For nearly 50 years, Barney Hall has covered NASCAR racing at Darlington Raceway for radio listeners across the country, and around the world.
But he hasn't always had the best seat in the house.
At his first Darlington race on assignment, Hall remembers being assigned to cover the infield, which in those days, was not as easy as it is now.
"You were tied to a telephone connection," Hall remembered on Friday inside the gleaming, state-of-the-art Motor Racing Network mobile compound at Darlington Raceway. "Like a dog on a leash,you could only go 7 or 8 feet."
Hall also remembers when the old frontstretch (the current backstretch) was all covered grandstands, and radio announcers were perched on top of the blazing hot tin roof.
"They just put plywood out for you to walk on," Hall said. "It was nothing more than a tin roof over a plywood deal, and that was the Governor's Suite. There was chicken wire to keep people out. I thought I was going to the broadcast booth, but someone said, 'no, that's the Governor's Suite.'"
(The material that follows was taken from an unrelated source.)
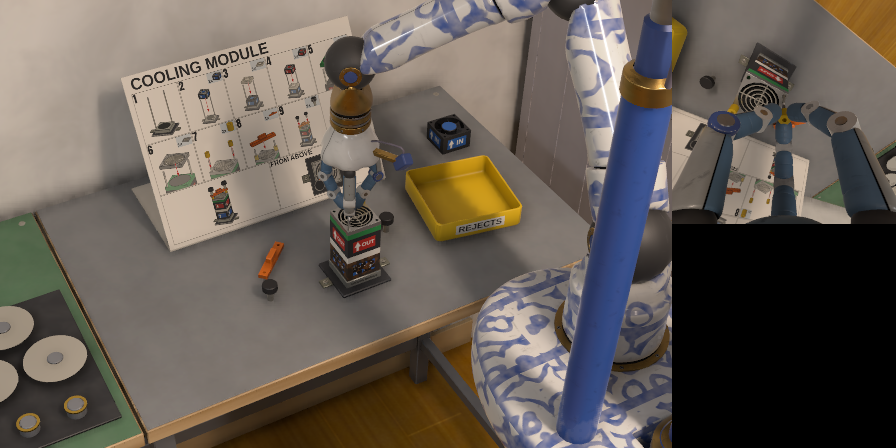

But even though Hall now takes his seat in broadcast booths in more than 20 of NASCAR's elite raceways across the country each year, he admits his mind isn't always on the action going on right in front of him, especially at Darlington.
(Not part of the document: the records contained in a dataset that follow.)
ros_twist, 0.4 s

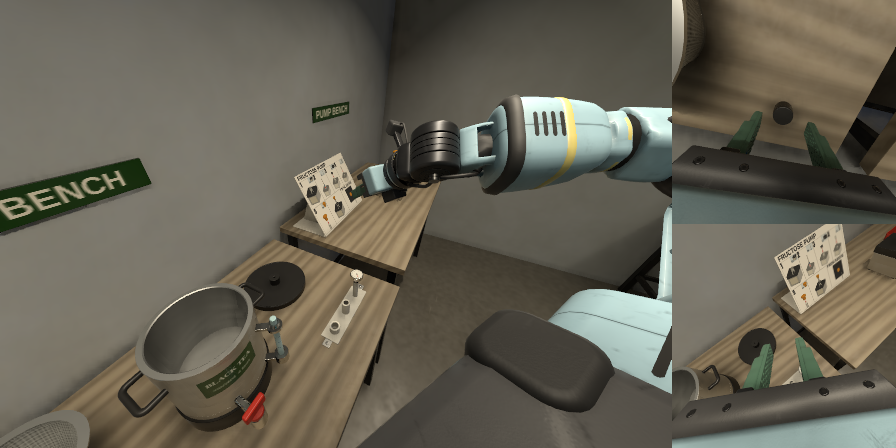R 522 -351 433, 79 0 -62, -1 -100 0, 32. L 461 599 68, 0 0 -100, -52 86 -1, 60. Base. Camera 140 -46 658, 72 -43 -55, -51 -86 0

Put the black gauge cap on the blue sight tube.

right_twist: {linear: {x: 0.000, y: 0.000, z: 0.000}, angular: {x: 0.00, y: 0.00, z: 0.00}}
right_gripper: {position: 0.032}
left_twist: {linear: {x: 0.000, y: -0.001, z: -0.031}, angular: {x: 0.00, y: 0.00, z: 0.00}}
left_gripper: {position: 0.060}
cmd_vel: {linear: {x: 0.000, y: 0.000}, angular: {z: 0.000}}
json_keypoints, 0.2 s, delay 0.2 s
"A lot of times, the race has been so exciting at Darlington, I almost feel like when I went in the booth upstairs, I almost felt like telling my broadcast partner, 'here, you do this, I want to watch this thing.'"
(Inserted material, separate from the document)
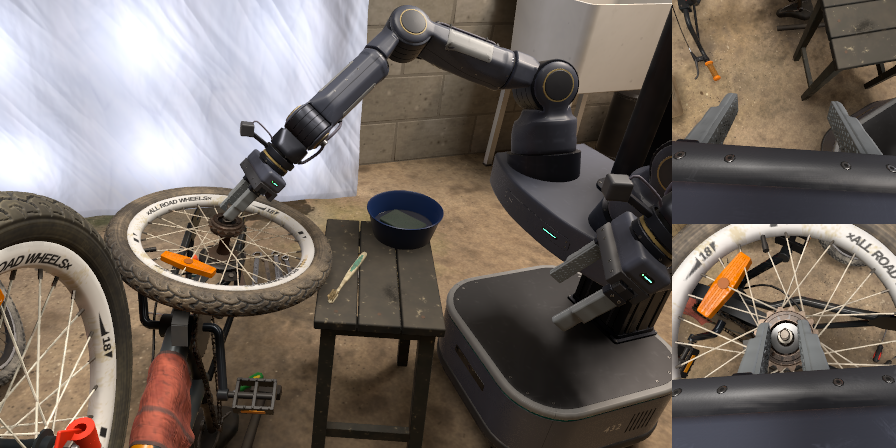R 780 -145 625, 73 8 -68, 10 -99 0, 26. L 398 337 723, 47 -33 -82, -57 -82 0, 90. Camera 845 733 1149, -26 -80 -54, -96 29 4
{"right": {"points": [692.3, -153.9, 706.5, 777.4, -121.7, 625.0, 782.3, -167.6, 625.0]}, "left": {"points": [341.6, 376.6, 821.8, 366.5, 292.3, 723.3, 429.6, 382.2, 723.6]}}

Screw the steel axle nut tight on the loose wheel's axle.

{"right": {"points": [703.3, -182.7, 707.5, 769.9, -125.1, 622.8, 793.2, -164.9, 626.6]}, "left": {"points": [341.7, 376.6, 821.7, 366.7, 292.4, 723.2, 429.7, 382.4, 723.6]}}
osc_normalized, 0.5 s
With the host of changes at Darlington over the years: lights, new pavement, new seating, and a string of sellouts, Hall knows fans are quick to embrace the track as an integral stop on the NASCAR circuit.
"Once the fans realized, hey, we could lose both races, and not have any racing at Darlington at all," he said. "That's when they said, you know, we need to go to Darlington to see what we need to do to get this thing changed."
"Not only is it fun to come and watch, it's fun to be here," he said.